In the current hey day of tightened lending standards, parties to real estate transactions are becoming increasingly clever in trying to close real estate transactions. More often I am working with sellers who are being asked to and who are also willing to back a percentage (some times a large percentage) of the purchase price. Are they cra-zay? Maybe. Maybe not. What I will commit to is that sellers who participate in seller financing without an attorney are nuts. Here’s why:
Without an attorney, no one is truly acting in your best interests. Think about the players. Real estate agents, title agents, bankers, brokers, the list can go on. All these folks want the sale to go through and have a monetary stake in it actually closing. I have lots of good real estate agent friends (shout out to you all!) who I trust implicitly. The good ones would not let you proceed in seller financing without at least recommending attorney involvement.
An attorney will not only assist in properly drafting or reviewing any loan documents, but will be the devil’s advocate/Debbie Downer reminding you of the worst case scenario. Although I want my clients to get the result they want, ultimately they pay me for solid legal advice and the ability to make informed decisions, not for pure act of closing the deal.
Yes, I said worst case scenario and there is one. The real estate agents I deal with directly want to run interference and soften the blow to my clients on this one, but its crucial to consider the worst: If you participate in seller financing, expect not to get paid and consider your loan for what it might ultimately be: a reduction in purchase price. Seriously? I know it sounds harsh, but I think it is the only safe way to look at the deal. It doesn’t mean don’t go through with it, it simply means be comfortable enough with the risk to proceed.
If your buyer needs seller financing, it is almost always going to be because they first exhausted their options with traditional banks. The two big reasons why they didn’t qualify for traditional financing: 1) they are a bad credit risk or 2) the collateral (your property) is not good enough security for the amount they are looking to borrow. Now they are coming to you and asking you to be their piggy bank because they recognize your weakness: in this market you want to sell and are willing to take a risk the banks (who do this professionally) are unwilling to take.

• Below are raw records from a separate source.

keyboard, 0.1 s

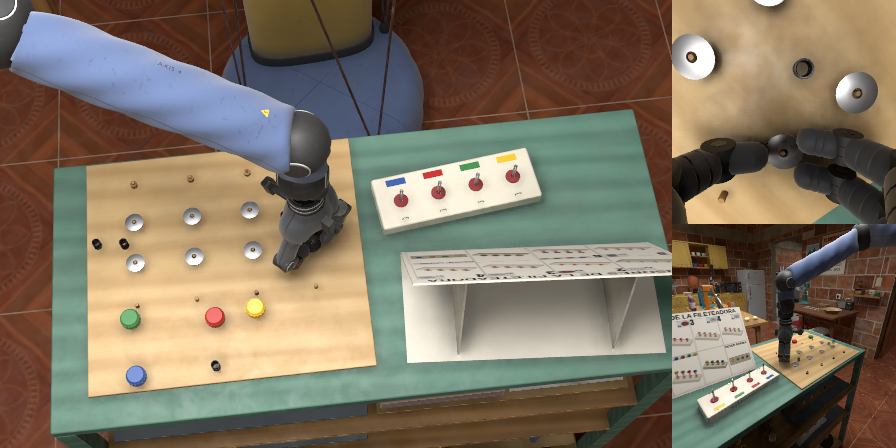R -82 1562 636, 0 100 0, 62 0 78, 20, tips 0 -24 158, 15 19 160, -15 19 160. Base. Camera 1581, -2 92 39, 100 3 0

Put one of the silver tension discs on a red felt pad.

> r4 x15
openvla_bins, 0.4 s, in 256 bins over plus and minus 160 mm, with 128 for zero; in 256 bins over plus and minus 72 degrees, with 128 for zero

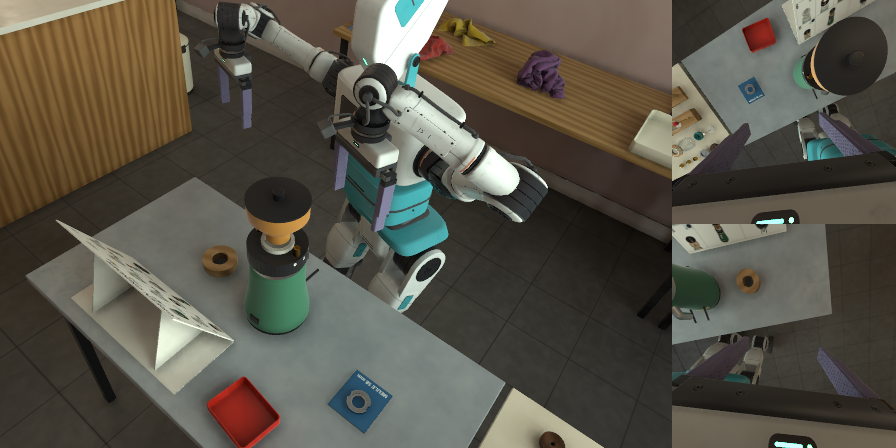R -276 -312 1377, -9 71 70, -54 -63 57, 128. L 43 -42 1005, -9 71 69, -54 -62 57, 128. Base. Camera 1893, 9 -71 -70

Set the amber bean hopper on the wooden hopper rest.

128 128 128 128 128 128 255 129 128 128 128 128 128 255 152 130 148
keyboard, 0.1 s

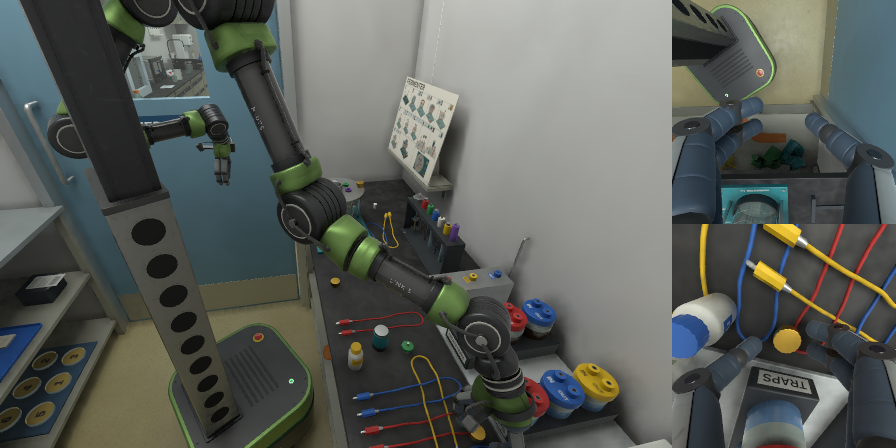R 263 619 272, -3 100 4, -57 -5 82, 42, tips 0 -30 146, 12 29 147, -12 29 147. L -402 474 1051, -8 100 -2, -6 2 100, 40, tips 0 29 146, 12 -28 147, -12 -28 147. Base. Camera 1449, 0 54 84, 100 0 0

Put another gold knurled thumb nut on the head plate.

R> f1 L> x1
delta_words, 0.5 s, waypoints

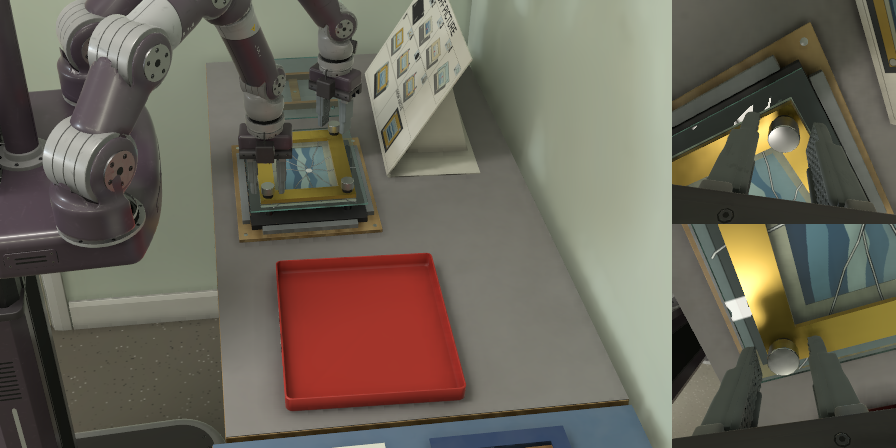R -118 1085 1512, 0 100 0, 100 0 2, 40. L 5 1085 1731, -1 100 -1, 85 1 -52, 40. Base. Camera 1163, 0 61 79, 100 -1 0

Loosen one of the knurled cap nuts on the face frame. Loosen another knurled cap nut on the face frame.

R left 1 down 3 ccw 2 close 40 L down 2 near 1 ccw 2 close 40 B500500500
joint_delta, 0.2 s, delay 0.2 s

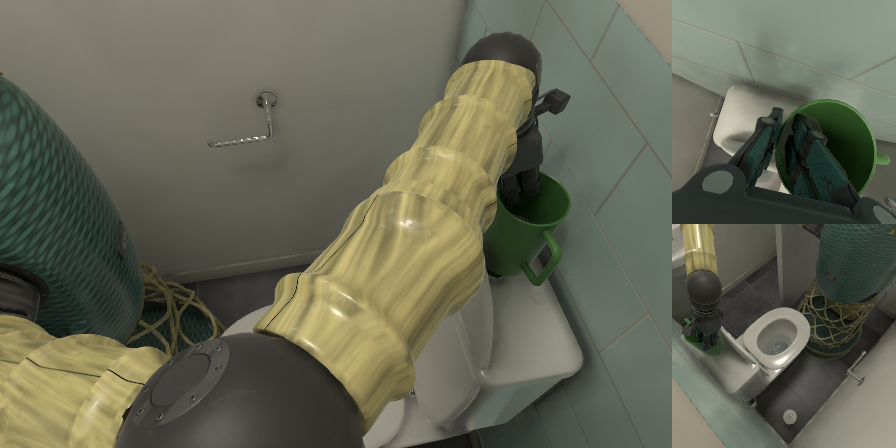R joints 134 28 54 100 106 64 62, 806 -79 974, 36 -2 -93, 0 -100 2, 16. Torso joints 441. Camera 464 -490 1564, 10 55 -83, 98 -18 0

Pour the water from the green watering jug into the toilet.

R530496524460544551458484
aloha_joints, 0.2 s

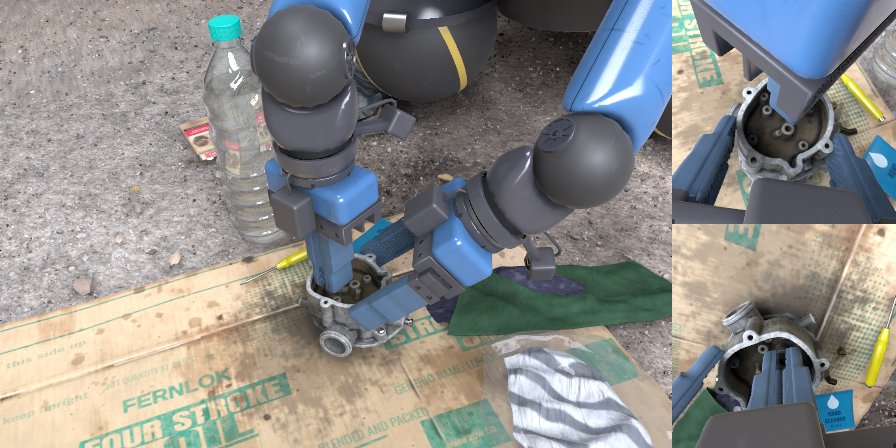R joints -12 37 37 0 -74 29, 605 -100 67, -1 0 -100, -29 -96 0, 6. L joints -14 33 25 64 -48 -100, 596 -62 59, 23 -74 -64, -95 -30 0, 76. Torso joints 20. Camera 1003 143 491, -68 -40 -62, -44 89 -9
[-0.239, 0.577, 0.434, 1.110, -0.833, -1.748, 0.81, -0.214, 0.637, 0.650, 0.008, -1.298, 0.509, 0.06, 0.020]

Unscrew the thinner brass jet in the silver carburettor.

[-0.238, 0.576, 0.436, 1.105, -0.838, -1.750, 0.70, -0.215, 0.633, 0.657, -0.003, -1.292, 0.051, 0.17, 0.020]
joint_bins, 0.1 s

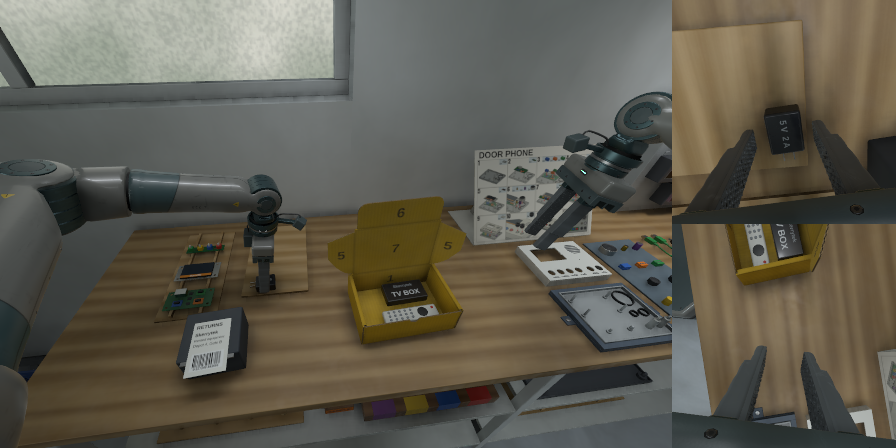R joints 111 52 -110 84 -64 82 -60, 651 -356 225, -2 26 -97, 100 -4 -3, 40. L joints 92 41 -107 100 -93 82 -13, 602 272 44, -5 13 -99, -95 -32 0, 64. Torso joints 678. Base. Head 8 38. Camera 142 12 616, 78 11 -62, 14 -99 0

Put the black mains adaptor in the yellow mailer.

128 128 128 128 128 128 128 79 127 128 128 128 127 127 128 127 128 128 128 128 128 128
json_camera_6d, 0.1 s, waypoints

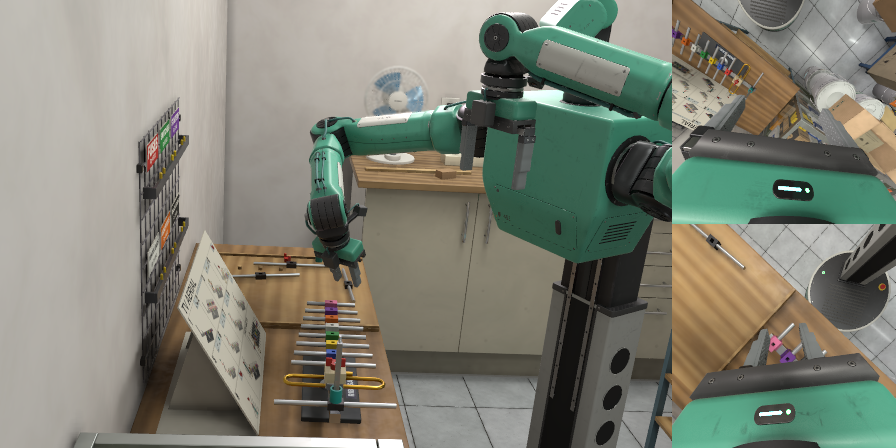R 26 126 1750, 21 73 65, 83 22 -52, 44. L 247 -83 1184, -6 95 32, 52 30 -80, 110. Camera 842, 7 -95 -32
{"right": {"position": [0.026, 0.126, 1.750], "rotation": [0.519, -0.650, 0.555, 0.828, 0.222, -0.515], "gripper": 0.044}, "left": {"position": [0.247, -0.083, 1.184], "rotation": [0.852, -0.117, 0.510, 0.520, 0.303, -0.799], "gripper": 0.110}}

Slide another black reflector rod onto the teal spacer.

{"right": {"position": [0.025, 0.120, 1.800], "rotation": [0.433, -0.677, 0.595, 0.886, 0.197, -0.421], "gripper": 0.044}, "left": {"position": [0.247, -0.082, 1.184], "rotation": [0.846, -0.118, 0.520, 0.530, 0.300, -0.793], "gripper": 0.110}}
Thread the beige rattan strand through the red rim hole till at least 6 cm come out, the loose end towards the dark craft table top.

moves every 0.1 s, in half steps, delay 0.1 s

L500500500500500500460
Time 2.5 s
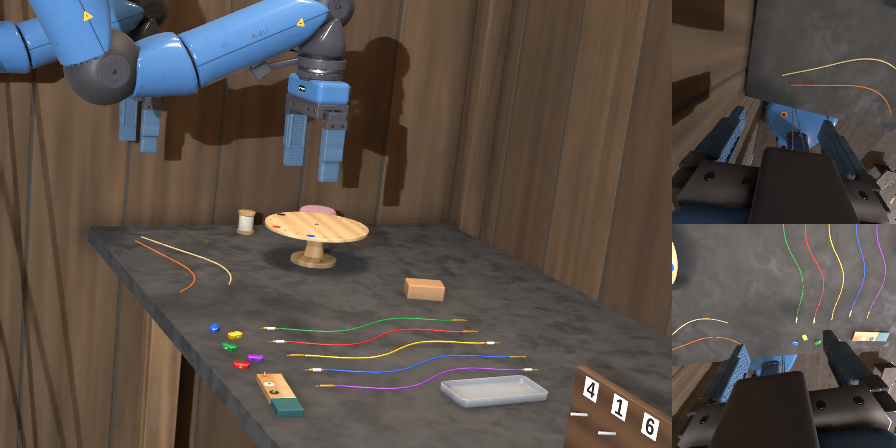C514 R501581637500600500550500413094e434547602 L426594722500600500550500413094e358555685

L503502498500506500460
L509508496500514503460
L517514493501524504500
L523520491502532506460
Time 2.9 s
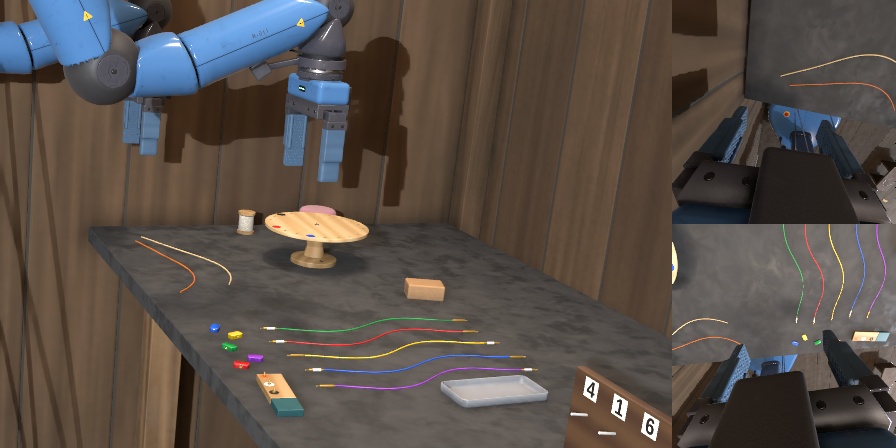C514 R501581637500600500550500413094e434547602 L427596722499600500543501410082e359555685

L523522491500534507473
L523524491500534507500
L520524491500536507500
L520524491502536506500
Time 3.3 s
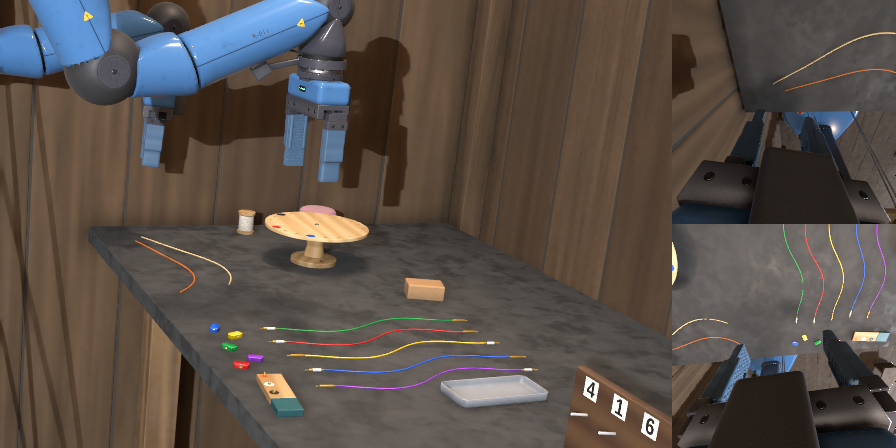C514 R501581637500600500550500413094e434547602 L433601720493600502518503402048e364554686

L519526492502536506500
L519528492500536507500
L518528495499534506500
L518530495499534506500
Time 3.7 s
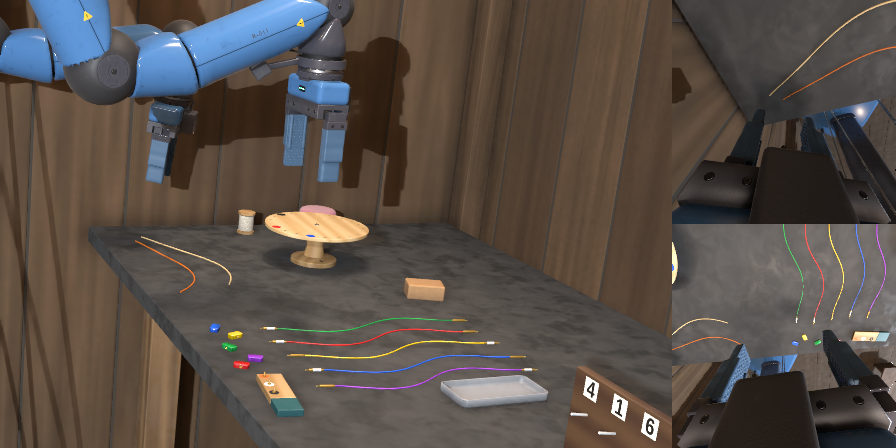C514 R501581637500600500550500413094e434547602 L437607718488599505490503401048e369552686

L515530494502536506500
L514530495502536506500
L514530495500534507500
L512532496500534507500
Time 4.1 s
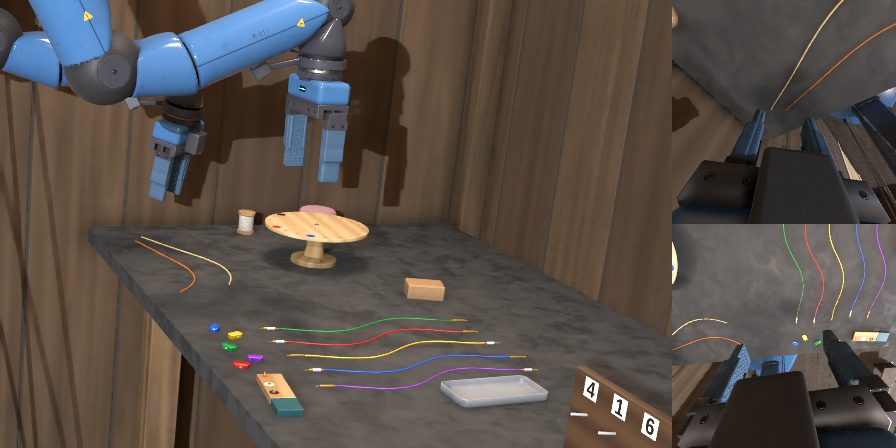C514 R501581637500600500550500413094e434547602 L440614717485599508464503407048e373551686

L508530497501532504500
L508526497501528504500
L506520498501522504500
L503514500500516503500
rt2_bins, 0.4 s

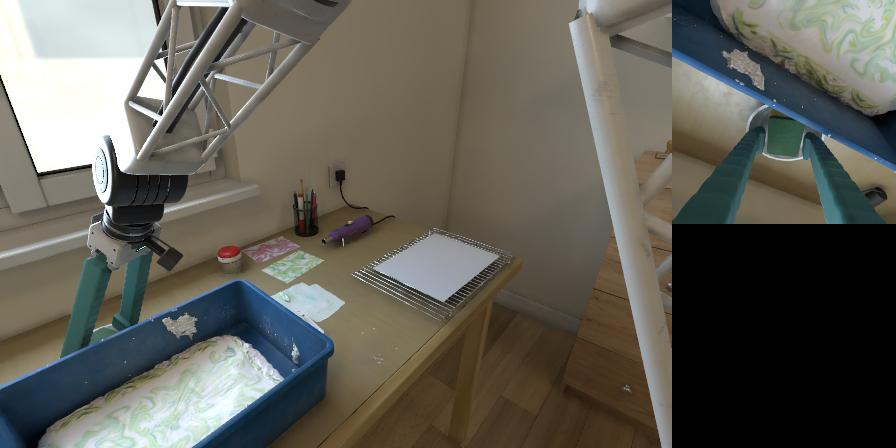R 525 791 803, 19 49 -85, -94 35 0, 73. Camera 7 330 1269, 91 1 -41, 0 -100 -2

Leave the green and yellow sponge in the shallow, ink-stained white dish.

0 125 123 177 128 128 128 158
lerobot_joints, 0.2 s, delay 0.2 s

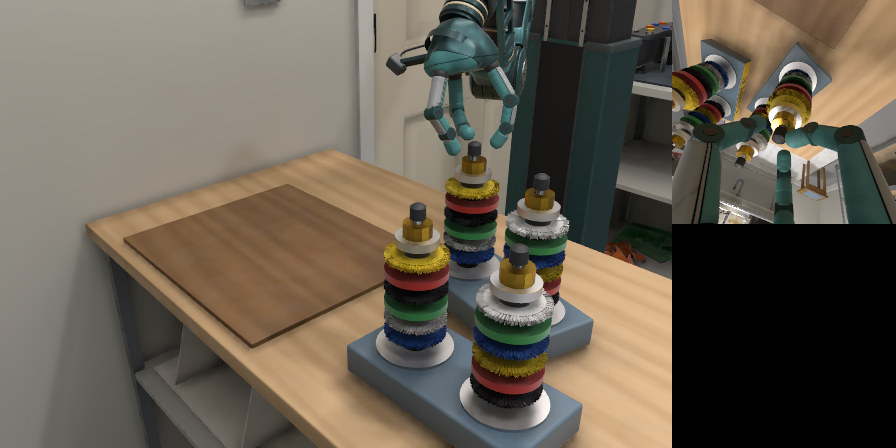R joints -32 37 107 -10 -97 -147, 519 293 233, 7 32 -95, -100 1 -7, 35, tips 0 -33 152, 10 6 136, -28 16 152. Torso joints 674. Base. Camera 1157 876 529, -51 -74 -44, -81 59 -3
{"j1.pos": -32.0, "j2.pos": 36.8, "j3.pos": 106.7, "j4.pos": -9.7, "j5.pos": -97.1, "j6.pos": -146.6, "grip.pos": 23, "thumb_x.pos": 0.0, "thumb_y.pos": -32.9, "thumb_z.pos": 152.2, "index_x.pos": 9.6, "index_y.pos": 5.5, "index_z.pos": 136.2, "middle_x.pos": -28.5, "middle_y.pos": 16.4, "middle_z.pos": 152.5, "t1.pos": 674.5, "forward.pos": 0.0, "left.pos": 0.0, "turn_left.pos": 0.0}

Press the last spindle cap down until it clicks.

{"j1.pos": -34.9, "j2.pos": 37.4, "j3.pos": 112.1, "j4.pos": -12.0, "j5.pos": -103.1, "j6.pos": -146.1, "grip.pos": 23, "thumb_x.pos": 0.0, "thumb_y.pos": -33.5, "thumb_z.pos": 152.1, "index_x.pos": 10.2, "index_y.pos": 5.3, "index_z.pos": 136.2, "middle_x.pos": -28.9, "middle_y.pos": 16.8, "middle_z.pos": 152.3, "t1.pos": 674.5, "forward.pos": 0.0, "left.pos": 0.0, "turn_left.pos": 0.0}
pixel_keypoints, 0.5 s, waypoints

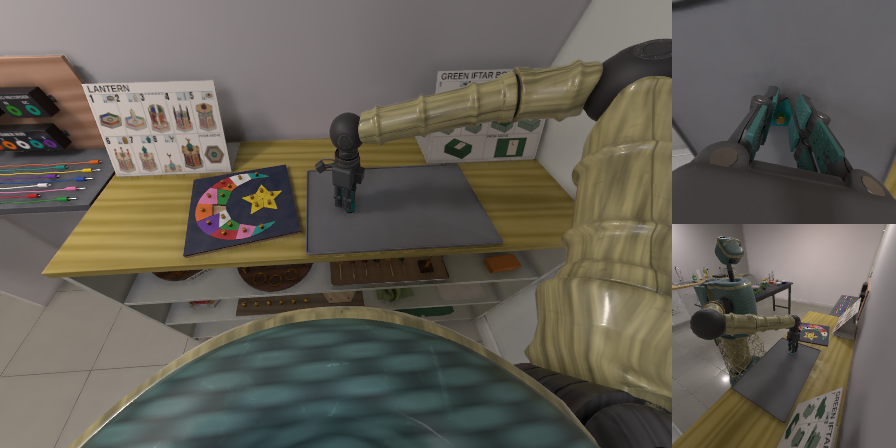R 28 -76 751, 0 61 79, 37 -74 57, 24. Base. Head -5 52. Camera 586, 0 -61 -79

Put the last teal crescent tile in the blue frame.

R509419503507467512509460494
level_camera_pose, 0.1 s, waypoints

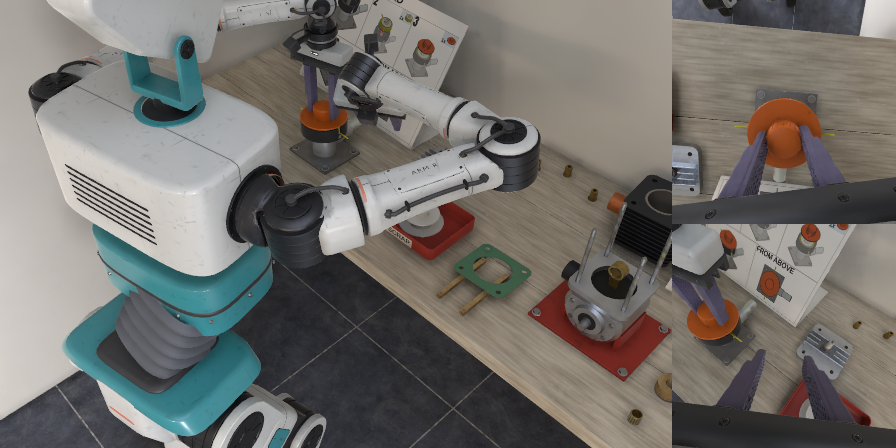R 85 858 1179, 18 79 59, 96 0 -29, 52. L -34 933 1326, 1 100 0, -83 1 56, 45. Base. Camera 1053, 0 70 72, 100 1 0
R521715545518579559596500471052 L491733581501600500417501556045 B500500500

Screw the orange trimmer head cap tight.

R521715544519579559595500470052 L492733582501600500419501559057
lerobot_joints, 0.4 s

I also can almost guarantee you the bank providing the primary financing will require you to subordinate your interest so they get paid first. Great, if you’re paid or if there is adequate equity in the property. If not, in a foreclosure situation you will be forced to forgo your interest in the property, take a reduction in it, or be forced to buy out the first bank.
If you aren’t getting paid, the options aren’t great, but can be improved. To the extent you are taking a business risk, make sure it is as secure as possible. An attorney will make sure that your loan documents are properly negotiated and drafted and that you fully understand your position. I also counsel my clients on finding other potential collateral, properly securing the collateral they have access to, and negotiating proper interest rates and maturity dates.
Have I scared you away from seller financing yet? Maybe not, and in some fact situations I hope not. What’s important is for you to be informed. If you don’t believe me about the “reduction in purchase price concept” of seller financing at least buy into the fact that the additional cost of attorney assistance is a worthwhile “cost” of seller financing.
For the purposes of this post, “seller financing” should be defined as a promissory note secured by a mortgage or other collateral. In future posts I will discuss contract for deed transactions which are another form of seller financing.